En el bochinche catalán, ambas partes (nacionalistas centrífugos y centrípetos) se acusan mutuamente de antidemocraticos. Y así, como ocurre con el «y tú más» cuando de corrupción se habla, unos y otros justifican sus miserias exhibiendo las miserias ajenas. Cargados de razón, por supuesto. Porque Rajoy y Sáenz de Santamaría dicen verdad al clamar contra los atropellos que los soberanistas vienen perpetrando en el Parlament: ignorando a la oposición (que recibió en las últimas elecciones más votos que los secesionistas), vulnerando el reglamento, acelerando los tiempos hasta límites inaceptables, desdeñando toda condición elemental para una consulta cuyos resultados podrían ser irreversibles... Pero entonces Puigdemont y su tropa recuerdan cómo se reformó la sacrosanta Constitución española (artículo 155), casi a traición. O la ley Mordaza. O el sabotaje que sufrió la última reforma del Estatut. Estamos ante dos bandos políticos perfectamente deslegitimados, cuyo único asidero es la patria, el himno y la bandera de cada cual.

En esta jugada perversa, repleta de argumentarios negativos, Esquerra cuenta con convertirse (pase lo que pase) en la fuerza absolutamente hegemónica en Cataluña. El PP anticipa en paralelo las ventajas electorales que le reportará el tremendo follón, y Ciudadanos se relame. Por el contrario, las izquierdas, jugando en campo contrario, van a perder sí o sí.

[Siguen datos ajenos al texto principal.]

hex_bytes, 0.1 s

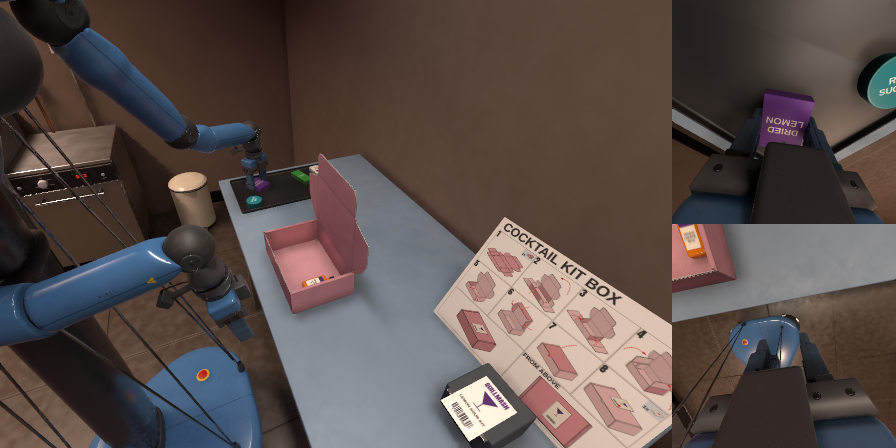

Tanto si se ponen de frente como si se ponen de perfil. El PSOE ha terminado alineándose con el Gobierno conservador. Podemos saldrá muy mal parado del envite, fracturado, descolocado y con su posición intermedia desbordada por la realidad impuesta. La CUP se desdibujará más temprano que tarde, con independencia o sin ella. IU apenas se deja ver. De pena.

De pena... para los españoles y catalanes de a pie. Adiós (tanto aquí como allá) a la división de poderes, al diálogo razonable, a la neutralidad de los medios informativos públicos (alucinante el respectivo papel de TVE y TV3), al juego limpio. Eso sí, a nadie le faltan razones.